CHAPTER 5
Beautiful Maria stepped to the shacktube door pressed the Open button. Bending low, she stepped inside.
Ubu was watching a holohype, his upper set of hands clasped behind his head. Space pirates, led by Phil Mendoza, were perpetrating rape and massacre in the air before his face. There were empty beer bottles in the trash. Carnitas lay uneaten in a cardboard container set on the floor by his rack.
“Be going for a walk,” Maria said. “Wanna come?”
Ubu’s attention drifted toward her. “Guess not,” he said.
She crouched by his side. “You ought to get out of here.”

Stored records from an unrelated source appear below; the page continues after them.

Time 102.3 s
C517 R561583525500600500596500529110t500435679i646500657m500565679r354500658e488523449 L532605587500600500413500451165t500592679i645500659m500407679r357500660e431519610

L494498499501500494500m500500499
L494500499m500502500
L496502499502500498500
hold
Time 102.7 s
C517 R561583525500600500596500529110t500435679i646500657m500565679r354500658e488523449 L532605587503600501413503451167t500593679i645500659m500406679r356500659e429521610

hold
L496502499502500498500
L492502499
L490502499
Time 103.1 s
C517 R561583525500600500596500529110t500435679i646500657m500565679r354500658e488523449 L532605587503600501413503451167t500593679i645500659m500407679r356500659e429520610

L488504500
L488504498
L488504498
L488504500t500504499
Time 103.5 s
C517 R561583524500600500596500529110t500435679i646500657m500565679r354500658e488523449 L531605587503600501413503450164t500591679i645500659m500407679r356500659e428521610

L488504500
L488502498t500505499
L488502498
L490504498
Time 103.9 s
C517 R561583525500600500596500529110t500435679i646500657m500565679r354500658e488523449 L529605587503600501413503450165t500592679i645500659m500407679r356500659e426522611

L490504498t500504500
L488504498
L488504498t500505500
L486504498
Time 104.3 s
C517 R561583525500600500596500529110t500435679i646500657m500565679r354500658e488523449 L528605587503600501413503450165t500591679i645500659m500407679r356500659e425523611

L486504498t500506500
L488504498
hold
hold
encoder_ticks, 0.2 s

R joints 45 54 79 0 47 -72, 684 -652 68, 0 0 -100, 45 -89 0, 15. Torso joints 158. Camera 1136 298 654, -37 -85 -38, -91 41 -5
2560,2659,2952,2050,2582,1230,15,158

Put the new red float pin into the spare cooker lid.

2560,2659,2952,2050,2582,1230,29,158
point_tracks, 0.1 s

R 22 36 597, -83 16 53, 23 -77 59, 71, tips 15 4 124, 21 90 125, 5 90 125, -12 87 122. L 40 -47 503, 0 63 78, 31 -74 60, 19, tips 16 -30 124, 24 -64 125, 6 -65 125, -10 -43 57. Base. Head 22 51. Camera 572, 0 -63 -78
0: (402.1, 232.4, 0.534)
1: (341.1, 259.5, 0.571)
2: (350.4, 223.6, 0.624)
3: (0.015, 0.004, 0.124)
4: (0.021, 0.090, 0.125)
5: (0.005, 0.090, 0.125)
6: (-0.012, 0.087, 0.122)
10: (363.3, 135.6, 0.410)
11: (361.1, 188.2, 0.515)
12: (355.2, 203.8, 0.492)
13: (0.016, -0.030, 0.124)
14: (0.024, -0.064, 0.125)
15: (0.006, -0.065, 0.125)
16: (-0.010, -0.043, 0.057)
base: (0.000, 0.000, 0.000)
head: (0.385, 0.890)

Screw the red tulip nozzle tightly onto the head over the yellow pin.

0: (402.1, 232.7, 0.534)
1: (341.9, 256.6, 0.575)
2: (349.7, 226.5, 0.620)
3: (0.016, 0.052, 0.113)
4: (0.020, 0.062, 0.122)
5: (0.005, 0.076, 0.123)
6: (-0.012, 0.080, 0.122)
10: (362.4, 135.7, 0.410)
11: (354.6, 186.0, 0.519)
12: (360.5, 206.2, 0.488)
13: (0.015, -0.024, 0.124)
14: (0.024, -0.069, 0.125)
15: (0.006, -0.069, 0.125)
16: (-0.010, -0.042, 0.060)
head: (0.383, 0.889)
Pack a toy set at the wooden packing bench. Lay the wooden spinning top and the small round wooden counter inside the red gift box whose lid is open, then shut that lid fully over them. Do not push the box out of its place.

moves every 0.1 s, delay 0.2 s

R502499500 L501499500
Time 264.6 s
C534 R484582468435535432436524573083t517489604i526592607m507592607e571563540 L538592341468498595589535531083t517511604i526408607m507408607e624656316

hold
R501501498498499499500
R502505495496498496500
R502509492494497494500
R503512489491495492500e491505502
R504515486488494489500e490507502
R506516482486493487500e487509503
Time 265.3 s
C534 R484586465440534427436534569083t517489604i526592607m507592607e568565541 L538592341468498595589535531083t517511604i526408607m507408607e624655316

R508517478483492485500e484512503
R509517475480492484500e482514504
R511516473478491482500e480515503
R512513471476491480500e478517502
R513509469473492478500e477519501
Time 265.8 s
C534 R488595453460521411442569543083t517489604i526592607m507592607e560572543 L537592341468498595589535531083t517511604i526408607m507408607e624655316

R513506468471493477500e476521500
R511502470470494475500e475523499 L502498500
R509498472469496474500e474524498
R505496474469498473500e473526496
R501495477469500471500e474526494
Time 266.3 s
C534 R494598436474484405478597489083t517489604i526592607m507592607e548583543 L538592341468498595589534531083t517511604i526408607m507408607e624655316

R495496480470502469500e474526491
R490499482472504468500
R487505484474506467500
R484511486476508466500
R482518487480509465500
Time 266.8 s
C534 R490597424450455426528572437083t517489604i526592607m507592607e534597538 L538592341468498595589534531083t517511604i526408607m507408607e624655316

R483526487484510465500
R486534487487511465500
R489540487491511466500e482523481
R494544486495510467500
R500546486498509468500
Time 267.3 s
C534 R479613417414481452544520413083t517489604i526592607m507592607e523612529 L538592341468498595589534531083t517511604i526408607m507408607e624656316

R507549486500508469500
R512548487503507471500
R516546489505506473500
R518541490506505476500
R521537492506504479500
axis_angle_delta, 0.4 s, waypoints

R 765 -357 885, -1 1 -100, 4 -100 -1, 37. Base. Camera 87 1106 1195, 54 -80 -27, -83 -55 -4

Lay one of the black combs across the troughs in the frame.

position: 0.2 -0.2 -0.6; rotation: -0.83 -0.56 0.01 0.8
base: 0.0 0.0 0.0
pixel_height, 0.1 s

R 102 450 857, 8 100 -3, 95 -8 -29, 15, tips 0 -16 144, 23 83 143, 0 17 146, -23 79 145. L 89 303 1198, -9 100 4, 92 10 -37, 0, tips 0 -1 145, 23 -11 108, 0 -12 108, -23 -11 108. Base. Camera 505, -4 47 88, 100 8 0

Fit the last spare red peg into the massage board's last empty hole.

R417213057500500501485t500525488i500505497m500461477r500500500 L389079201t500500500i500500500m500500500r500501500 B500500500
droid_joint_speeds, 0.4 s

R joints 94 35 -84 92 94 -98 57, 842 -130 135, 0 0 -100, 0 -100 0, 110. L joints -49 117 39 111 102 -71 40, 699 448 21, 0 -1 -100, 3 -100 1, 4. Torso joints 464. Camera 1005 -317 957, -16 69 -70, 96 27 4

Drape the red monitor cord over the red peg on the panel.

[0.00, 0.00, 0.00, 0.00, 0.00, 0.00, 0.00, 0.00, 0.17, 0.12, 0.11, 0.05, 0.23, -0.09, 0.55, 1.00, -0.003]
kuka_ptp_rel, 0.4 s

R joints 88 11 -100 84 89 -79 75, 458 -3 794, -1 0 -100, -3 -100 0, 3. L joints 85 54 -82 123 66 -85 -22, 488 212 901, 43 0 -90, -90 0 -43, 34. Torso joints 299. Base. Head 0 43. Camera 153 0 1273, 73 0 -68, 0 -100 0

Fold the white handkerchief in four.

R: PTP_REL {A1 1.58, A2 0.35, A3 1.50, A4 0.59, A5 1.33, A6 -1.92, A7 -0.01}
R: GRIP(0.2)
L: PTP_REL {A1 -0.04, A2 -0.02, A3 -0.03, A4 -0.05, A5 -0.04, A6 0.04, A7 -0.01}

Holographic gore exploded across the space between them. “I don’t think so,” he said. “No place to go, right?”
Maria looked at him. “It’s your shoot.”
“Don’t remind me,” he said. His attention returned to the hype.
Sadness poured through Maria’s heart. Ubu had barely moved since his arrest, barely spoken. He didn’t want to step out onto the rim, didn’t want to see anyone.
Maria turned and left the tube. Kit de Suarez, fidgeting, waited on the catwalk. “He’s not coming,” she said, and closed the shacktube door.
Kit seemed relieved. “Too bad,” he said. He put his arm around her.
“I want to help him,” she said. “He thinks it’s all his fault, and it isn’t.”
“He’ll get over it.” There was no conviction in Kit’s voice.
Maria said nothing. She was thinking hard.
*
Being under arrest had proved surprisingly painless: after Maria and Ubu had given the station their finger and retinal prints, the Procureur looked at their records, yawned, and concluded they were nonviolent. Rather than take up the resources of the tiny jail, the station put them up in a pair of shacktubes. Four times each day they were required to press their thumbprints to the scanners set in their comm units and prove they hadn’t jumped station.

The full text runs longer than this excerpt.